Dimension reduction
Cited from https://kzhang.org/SnapATAC2/algorithms/dimension_reduction.html#spectral-embedding
[Fang_2021]: Fang, R., Preissl, S., Li, Y. et al. Comprehensive analysis of single cell ATAC-seq data with SnapATAC. Nat Commun 12, 1337 (2021). https://doi.org/10.1038/s41467-021-21583-9
The dimension reduction method is a pairwise-similarity based method, which requires defining and computing similarity between each pair of cells in the data.
In order to address the issue of high dimensionality in scATAC-seq data, we integrated SnapATAC2 into our workflow. SnapATAC2 utilizes spectral embedding techniques based on the work of Zhang et al. (2021) and Fang et al. (2021). We combined the reference and query data, creating a unified peak-by-cell matrix. SnapATAC2 transformed the count matrix into a cell-cell similarity matrix using the Jaccard Similarity Score, which measures the similarity between cells based on the ratio of their intersection and union. To mitigate sequencing depth bias, the Jaccard similarity matrix was normalized. The normalized matrix was then subjected to eigenvector decomposition to obtain low-dimensional components. To handle the computational complexity of high-dimensional data, SnapATAC2 first sampled “landmark” cells that capture the overall data distribution, and obtained the low-dimensional components for these informative cells. Finally, the remaining cells were projected into the same low-dimensional space, allowing us to obtain low-dimensional components for all cells in the dataset.
Cell-type Assignment
K-Nearest Neighorbors
In the initial cell-type assignment, each query cell is assigned a cell label using its closest K-nearest neighbors (KNN) in the reference atlas, based on the low dimensional embeddings.
To evaluate the confidence of the KNN assignment, we employ two distinct uncertainty score metrics. The first metric is the KNN-based uncertainty score. This score is calculated by considering the closest neighbors of a query cell in the reference atlas. Query cells that have predominantly nearest neighbors belonging to a single cell type are assigned low uncertainty scores, while those with neighbors consisting of a mixture of cell types receive higher uncertainty scores.
The second metric is a novel computation of a weighted distance-based uncertainty score.

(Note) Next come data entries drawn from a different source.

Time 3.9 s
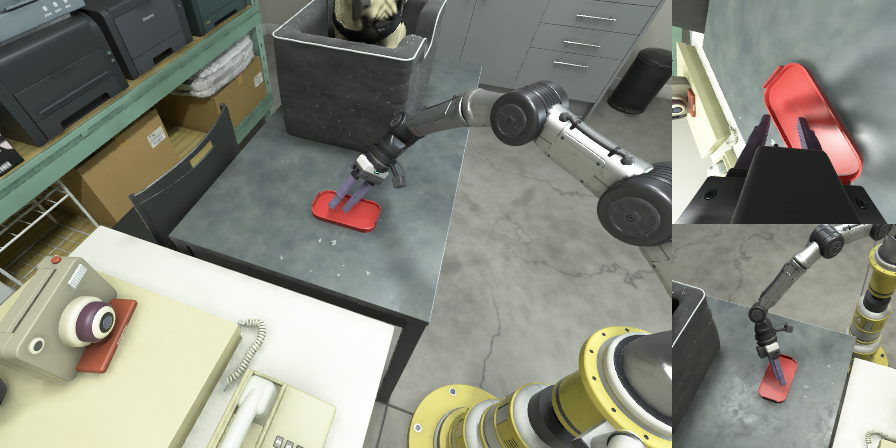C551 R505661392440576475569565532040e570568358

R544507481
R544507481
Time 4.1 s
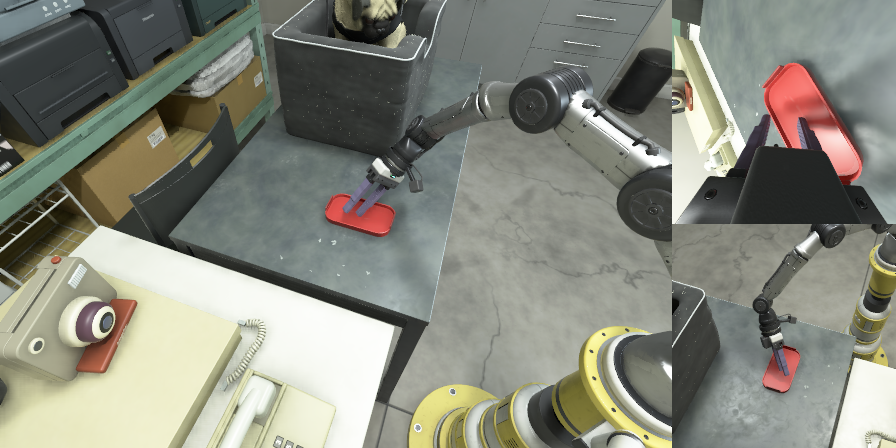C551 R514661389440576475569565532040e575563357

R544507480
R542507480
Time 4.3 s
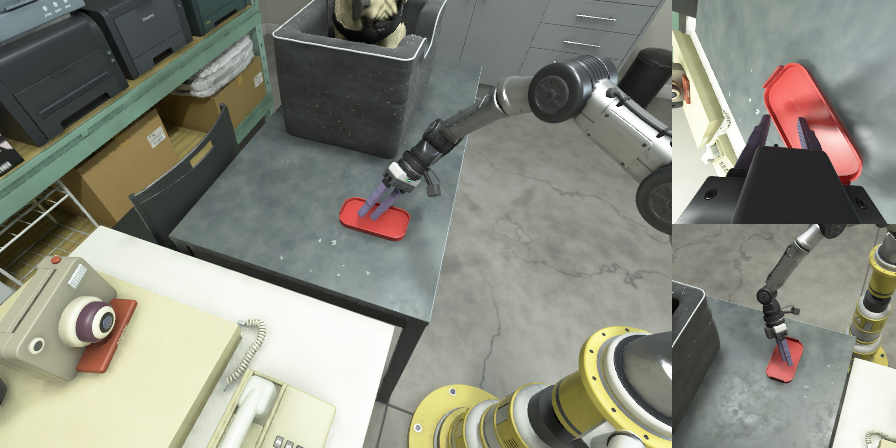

This approach is based on the concept that query cells located far from the centroid of their assigned cell type represent an unknown population. The computation involves three steps. First, we identify centroids of reference cell types based on low-dimensional components. Second, we assign different weights to the components for each cell type, considering the closeness of reference cells to their respective cell type’s centroid along each dimension.